In aggregate, U.S. households have seen their finances greatly strengthened by two rounds of fiscal stimulus worth more than $3 trillion. That has come with unprecedented levels of monetary goosing from the Federal Reserve in the form of rock-bottom interest rates, trillions of dollars in bond buying and an extraordinary array of – now discontinued – lending programs aimed at getting the economy back to pre-Covid levels. The Fed is currently buying bonds at a pace of close to $1.5 trillion a year.
In aggregate and following the slathering of stimulus that already has been thrown at the economy, the economic health of Americans is strong.
A few numbers to demonstrate:
- Bank deposits are up to nearly $16.2 trillion, a 21.3% increase from a year ago, with many Wall Street institutions seeing record highs.
- Of those deposits, there is currently $1.4 trillion in what BofA termed “excess savings” that likely will climb to $1.6 trillion in January as checks continue to be distributed from the $900 billion stimulus that Congress passed.
- Spending is surging, with debit and credit card expenditures up 22% year over year in the seven-day period ending Jan. 16 for lower-income individuals who received stimulus payments in the last round, according to Bank of America Global Research.

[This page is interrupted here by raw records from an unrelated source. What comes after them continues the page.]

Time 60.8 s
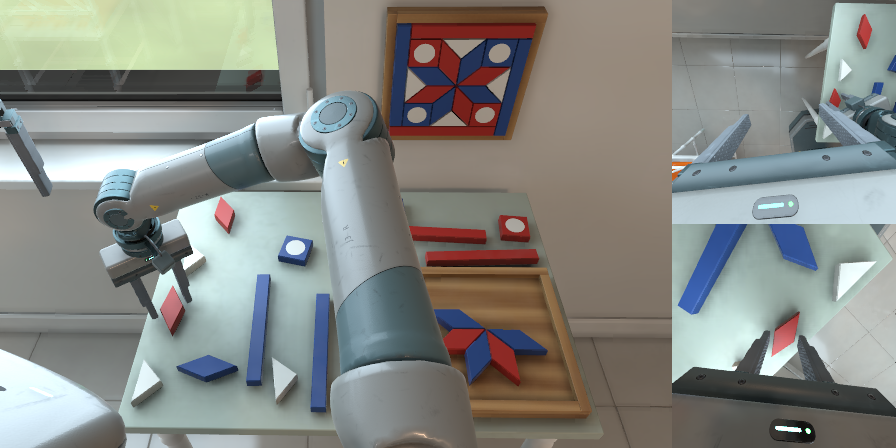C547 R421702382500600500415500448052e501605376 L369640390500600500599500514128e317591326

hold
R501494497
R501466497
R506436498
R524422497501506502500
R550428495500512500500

“U.S. households have never had as much cash as they have now. They’re really extraordinarily cash-rich,” Ian Shepherdson, chief economist at Pantheon Macroeconomics, said a few days ago during a webinar. “This effectively is a war chest that they have available to spend once they can spend and assuming they want to spend once the Covid fear has gone.”

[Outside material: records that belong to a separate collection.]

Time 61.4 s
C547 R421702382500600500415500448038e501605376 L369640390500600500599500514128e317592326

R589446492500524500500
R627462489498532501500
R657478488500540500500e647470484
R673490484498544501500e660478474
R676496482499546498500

Shepherdson said he thinks inflation could accelerate before the year is out and cause the Fed to rethink its ultra-accommodative policies and have to start tightening sooner than the market expects.
Of course, the virus is the key to everything.
Biden made much over his push for 100 million vaccines in 100 days — but that’s just slightly ahead of the current pace. The point at which the U.S. reaches herd immunity likely will coincide with a full recovery, but in the meantime there will be trillions coursing through the system to get the nation through, even if it isn’t needed.
In a note to clients last week, Paulsen said what the economy needs most now is not more stimulus but rather a “shot in the arm,” in the most literal sense. Getting people vaccinated, he insists, is far more important than continuing to force more money into an already saturated economy.
“This may end up hurting the exact people we’re trying to help more than anyone else,” Paulsen said. “This started in 2009 [during the financial crisis] when we adopted a new playbook like Cash for Clunkers and TARP and all these other things. I don’t think we ever put this stuff back in the bottle, and it just keeps getting worse.”